VERS. 1. "Eu quero falar." Infinda ocupação e apreciação.
VERS. 1. "Todas as tuas maravilhas". Criação, providência, redenção, todas são maravilhosas por exibirem os atributos de Deus de forma a despertar a admiração de todo o universo de Deus. Um tópico bastante sugestivo.

VERS. 2. O canto sagrado: sua ligação com a alegria santa.

VERS. 4.
1. Os direitos dos justos por certo serão atacados.
2. Mas é igualmente certo que serão defendidos.

VERS. 6.
1. O grande inimigo.
2. A destruição que ele já causou.
3. Os meios de sua derrota.
4. O resto que se seguirá.

VERS. 7 (primeira cláusula). A eternidade de Deus - o consolo dos santos, o terror dos pecadores.

VERS. 8. A justiça do governo moral de Deus, especialmente em relação ao grande dia final.

VERS. 9. Pessoas necessitadas, tempos necessitados, provisões oni-suficientes.

VERS. 10.
1. Conhecimento imprescindível - "conhecer o teu nome".
2. Resultado bendito - "confiarão em ti".
3. Suficiente razão - "pois tu, Senhor, jamais abandonas os que te buscam" (T.W. Medhurst).
Conhecimento, fé, experiência, os três ligados entre si.
VERS. 10. Os nomes de Deus inspiram confiança. JEOVÁ Jireh, Tsidekenu, Rophi, Shammah, Nissi, ELOHIM, SHADDAI, ADONAI.

VERS. 11.
1. Sião, o que é?
2. Seu glorioso habitante, o que faz?
3. A ocupação dupla de seus filhos - "cantar louvores", "proclamar entre as nações seus feitos".
4. Argumentos da primeira parte do assunto para nos encorajar no dever duplo.

VERS. 12.
1. Deus numa situação terrível.
2. Lembra-se de seu povo; para poupar, honrar, abençoar e vingá-lo.
3. Atende ao seu clamor, na sua própria salvação e na derrota de seus inimigos. Um sermão consolador para tempos de guerra ou de peste.
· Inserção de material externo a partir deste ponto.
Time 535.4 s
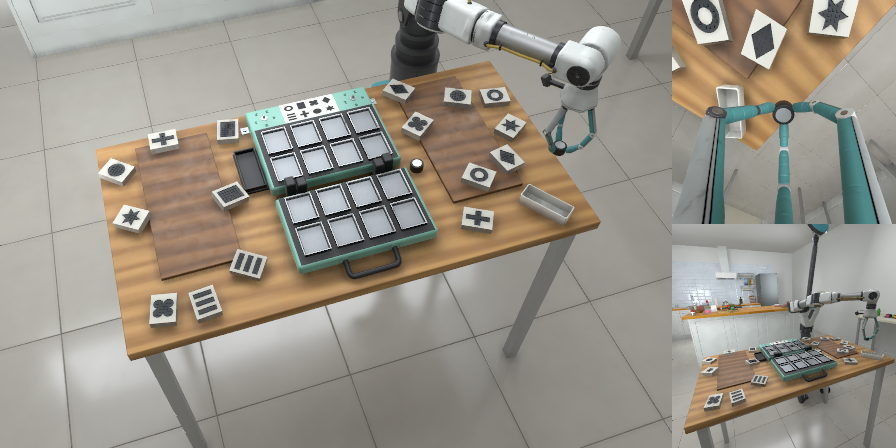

VERS. 13. "Misericórdia, Senhor". A oração do publicano explicada, recomendada, apresentada e cumprida.
VERS. 13. "Salva-me das portas da morte." Aflições profundas. Grandes livramentos. Gloriosas exaltações.
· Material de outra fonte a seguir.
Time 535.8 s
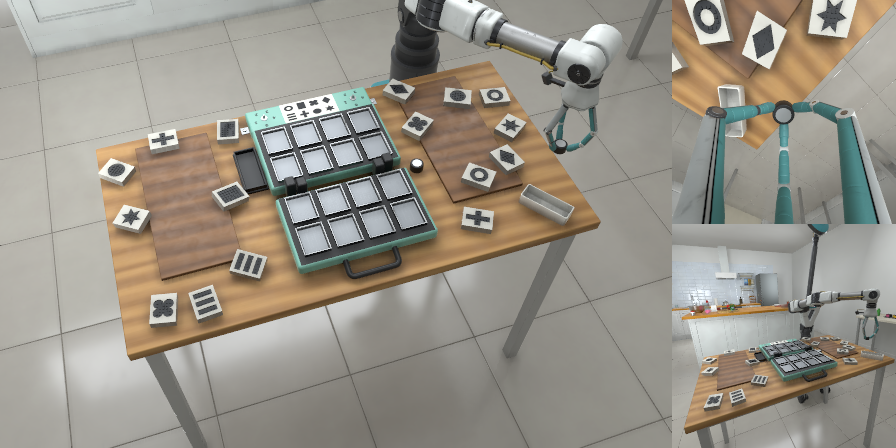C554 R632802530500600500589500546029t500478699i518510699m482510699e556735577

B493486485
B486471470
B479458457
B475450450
VERS. 14. "Eu exultarei em tua salvação". Especialmente porque é tua, ó Deus, e, portanto, honra a ti. Na tua liberalidade, plenitude, adequação, certeza, eternidade. Quem pode se alegrar nisso? Motivos porque devem sempre fazer isso.

VERS. 15. Lex talionis. (Lei de Talião) ["retaliação" quando se comenta "bem-feito!"]). Exemplos memoráveis.
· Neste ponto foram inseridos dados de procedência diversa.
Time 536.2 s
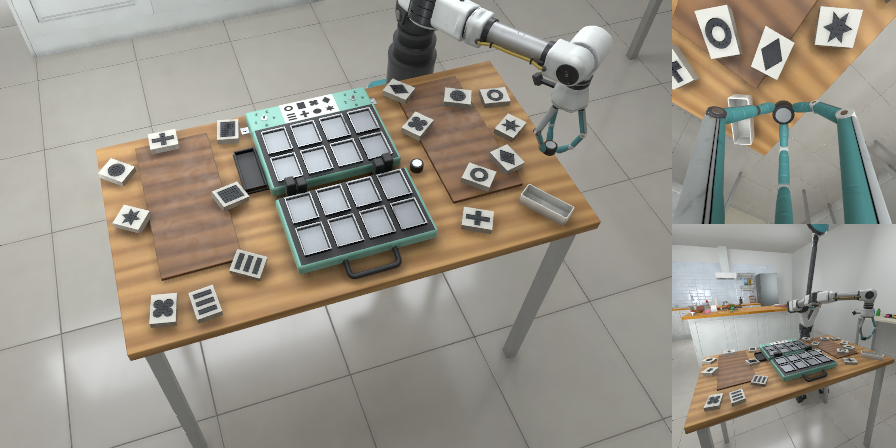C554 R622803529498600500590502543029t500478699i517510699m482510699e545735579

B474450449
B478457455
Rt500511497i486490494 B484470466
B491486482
VERS. 16. Conhecimento terrível; uma alternativa tremenda quando comparada ao versículo 10.

VERS. 17. Um aviso para os que se esquecem de Deus.

VERS. 18. Demoras no livramento.
1. A estimativa da descrença - "esquecidos", "perecer".
2. A promessa de Deus - "nem sempre".
3. A obrigação da fé - esperar.

VERS. 19. "Não permitas que o mortal triunfe!" Uma petição poderosa. Casos onde foi usado na Bíblia. O motivo de seu poder. Horas para seu uso.

VERS. 20. Uma lição necessária, e como é ensinada.